Among market movers during the session, Hong Kong-listed Tencent stock was down 4.10 percent following news that Chinese regulators were investigating the company for cyber-security violations. Other Chinese internet companies involved in the probe were New York-listed Baidu and Sina.
Also in Hong Kong, shares of rail operator MTR Corporation fell 3.56 percent after the company announced first-half net profit rose 46.1 percent from the year before.
Still, Nomura analysts Benjamin Lo and Sylvia Chan downgraded MTR stock to “neutral” from “buy,” citing near term headwinds.

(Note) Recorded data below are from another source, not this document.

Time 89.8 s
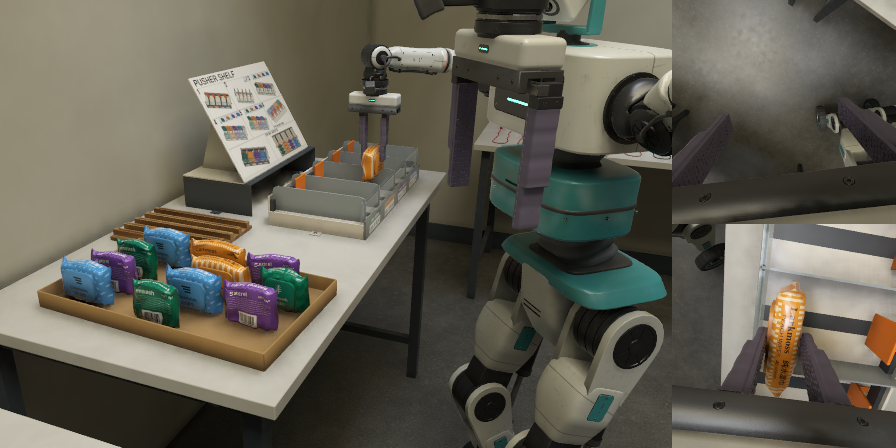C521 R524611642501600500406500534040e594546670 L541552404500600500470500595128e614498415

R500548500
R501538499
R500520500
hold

Among the cash-flow headwinds identified were lower-than-expected patronage growth at MTR’s two new lines and an upward revision in the company’s capital expenditure budget.
Meanwhile, the dollar index, which tracks the dollar against a basket of six major currencies, slipped on the back of weaker-than-expected U.S. producer prices. The index stood at 93.468 at 2:45 p.m. HK/SIN, below levels around the 93.4 handle seen in the previous session. Ahead, the release of U.S. July CPI due during the U.S. trading day is expected to influence the direction of the dollar.

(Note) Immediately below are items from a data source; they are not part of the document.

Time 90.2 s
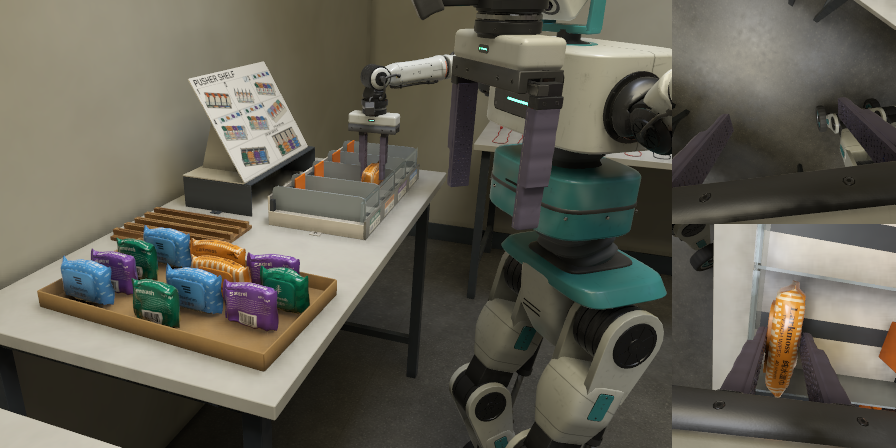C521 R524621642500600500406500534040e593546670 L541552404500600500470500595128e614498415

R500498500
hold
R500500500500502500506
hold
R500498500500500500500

“The drop in PPI signals potential weakness in CPI, but even if consumer prices tick higher like economist[s] anticipate, it won’t be enough because the Federal Reserve doesn’t feel good about inflation,” BK Asset Management Managing Director Kathy Lien said in a note.
Heightened geopolitical tensions between the U.S. and North Korea also meant that the dollar/yen pair would have a difficult time responding to positive data, Lien added.
In other currency market news, the Philippine peso fell to an 11-year low against the dollar, according to Reuters. The currency traded at 50.970 pesos to the dollar at 2:41 p.m. HK/SIN after falling to as little as 51.073 pesos earlier in the session.
Oil prices extended losses after slumping more than 1.5 percent overnight on oversupply concerns, Reuters reported. Brent crude declined 0.58 percent to trade at $51.60 a barrel and U.S. crude erased 0.64 percent to trade at $48.28.
In economic news, second-quarter Singapore GDP growth was revised upwards to 2.2 percent compared to the previous quarter, above an earlier estimate of 0.4 percent growth. The figure reflected a 2.9 percent rise compared to one year ago.
Markets stateside tumbled on the back of the U.S.-North Korea geopolitical tensions, with the Dow Jones industrial average falling 0.93 percent to close at 21,844.01. The Nasdaq dropped 2.13 percent, or 135.46 points, to finish at 6,216.87.